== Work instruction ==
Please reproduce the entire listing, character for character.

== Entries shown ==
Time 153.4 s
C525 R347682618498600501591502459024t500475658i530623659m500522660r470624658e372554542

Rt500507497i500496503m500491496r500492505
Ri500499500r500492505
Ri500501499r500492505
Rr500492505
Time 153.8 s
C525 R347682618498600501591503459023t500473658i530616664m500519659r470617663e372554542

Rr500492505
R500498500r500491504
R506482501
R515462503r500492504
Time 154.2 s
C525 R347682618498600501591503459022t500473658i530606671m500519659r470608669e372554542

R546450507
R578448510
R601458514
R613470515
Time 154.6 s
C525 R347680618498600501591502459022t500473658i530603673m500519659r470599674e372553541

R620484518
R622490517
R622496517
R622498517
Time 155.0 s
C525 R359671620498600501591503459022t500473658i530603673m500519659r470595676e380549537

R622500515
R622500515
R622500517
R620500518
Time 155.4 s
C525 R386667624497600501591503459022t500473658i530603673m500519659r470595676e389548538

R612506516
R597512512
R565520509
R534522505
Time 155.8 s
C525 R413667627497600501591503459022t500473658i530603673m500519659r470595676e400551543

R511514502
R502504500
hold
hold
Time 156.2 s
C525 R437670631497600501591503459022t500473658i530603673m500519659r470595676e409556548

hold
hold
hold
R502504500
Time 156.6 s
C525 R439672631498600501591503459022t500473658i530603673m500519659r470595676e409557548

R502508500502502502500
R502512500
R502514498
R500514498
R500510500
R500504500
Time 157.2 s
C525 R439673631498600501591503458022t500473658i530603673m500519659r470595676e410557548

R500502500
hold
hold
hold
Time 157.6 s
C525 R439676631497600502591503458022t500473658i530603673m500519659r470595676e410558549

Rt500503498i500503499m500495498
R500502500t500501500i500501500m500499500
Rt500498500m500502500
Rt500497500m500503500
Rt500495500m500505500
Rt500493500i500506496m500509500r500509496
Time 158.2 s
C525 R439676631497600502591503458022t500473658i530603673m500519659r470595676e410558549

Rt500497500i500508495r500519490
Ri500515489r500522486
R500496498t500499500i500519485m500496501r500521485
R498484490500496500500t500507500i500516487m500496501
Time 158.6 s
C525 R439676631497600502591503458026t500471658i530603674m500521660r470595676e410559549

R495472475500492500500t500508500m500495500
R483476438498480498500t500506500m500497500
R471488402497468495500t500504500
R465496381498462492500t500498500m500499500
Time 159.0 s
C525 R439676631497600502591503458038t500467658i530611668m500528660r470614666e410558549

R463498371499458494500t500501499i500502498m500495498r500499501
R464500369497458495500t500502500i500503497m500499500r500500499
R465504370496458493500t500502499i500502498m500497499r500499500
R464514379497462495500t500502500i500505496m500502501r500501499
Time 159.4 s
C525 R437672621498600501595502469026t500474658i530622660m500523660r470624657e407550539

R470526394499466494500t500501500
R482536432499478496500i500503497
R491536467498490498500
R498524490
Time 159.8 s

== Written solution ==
Time 153.4 s
C525 R347682618498600501591502459024t500475658i530623659m500522660r470624658e372554542

Rt500507497i500496503m500491496r500492505
Ri500499500r500492505
Ri500501499r500492505
Rr500492505
Time 153.8 s
C525 R347682618498600501591503459023t500473658i530616664m500519659r470617663e372554542

Rr500492505
R500498500r500491504
R506482501
R515462503r500492504
Time 154.2 s
C525 R347682618498600501591503459022t500473658i530606671m500519659r470608669e372554542

R546450507
R578448510
R601458514
R613470515
Time 154.6 s
C525 R347680618498600501591502459022t500473658i530603673m500519659r470599674e372553541

R620484518
R622490517
R622496517
R622498517
Time 155.0 s
C525 R359671620498600501591503459022t500473658i530603673m500519659r470595676e380549537

R622500515
R622500515
R622500517
R620500518
Time 155.4 s
C525 R386667624497600501591503459022t500473658i530603673m500519659r470595676e389548538

R612506516
R597512512
R565520509
R534522505
Time 155.8 s
C525 R413667627497600501591503459022t500473658i530603673m500519659r470595676e400551543

R511514502
R502504500
hold
hold
Time 156.2 s
C525 R437670631497600501591503459022t500473658i530603673m500519659r470595676e409556548

hold
hold
hold
R502504500
Time 156.6 s
C525 R439672631498600501591503459022t500473658i530603673m500519659r470595676e409557548

R502508500502502502500
R502512500
R502514498
R500514498
R500510500
R500504500
Time 157.2 s
C525 R439673631498600501591503458022t500473658i530603673m500519659r470595676e410557548

R500502500
hold
hold
hold
Time 157.6 s
C525 R439676631497600502591503458022t500473658i530603673m500519659r470595676e410558549

Rt500503498i500503499m500495498
R500502500t500501500i500501500m500499500
Rt500498500m500502500
Rt500497500m500503500
Rt500495500m500505500
Rt500493500i500506496m500509500r500509496
Time 158.2 s
C525 R439676631497600502591503458022t500473658i530603673m500519659r470595676e410558549

Rt500497500i500508495r500519490
Ri500515489r500522486
R500496498t500499500i500519485m500496501r500521485
R498484490500496500500t500507500i500516487m500496501
Time 158.6 s
C525 R439676631497600502591503458026t500471658i530603674m500521660r470595676e410559549

R495472475500492500500t500508500m500495500
R483476438498480498500t500506500m500497500
R471488402497468495500t500504500
R465496381498462492500t500498500m500499500
Time 159.0 s
C525 R439676631497600502591503458038t500467658i530611668m500528660r470614666e410558549

R463498371499458494500t500501499i500502498m500495498r500499501
R464500369497458495500t500502500i500503497m500499500r500500499
R465504370496458493500t500502499i500502498m500497499r500499500
R464514379497462495500t500502500i500505496m500502501r500501499
Time 159.4 s
C525 R437672621498600501595502469026t500474658i530622660m500523660r470624657e407550539

R470526394499466494500t500501500
R482536432499478496500i500503497
R491536467498490498500
R498524490
Time 159.8 s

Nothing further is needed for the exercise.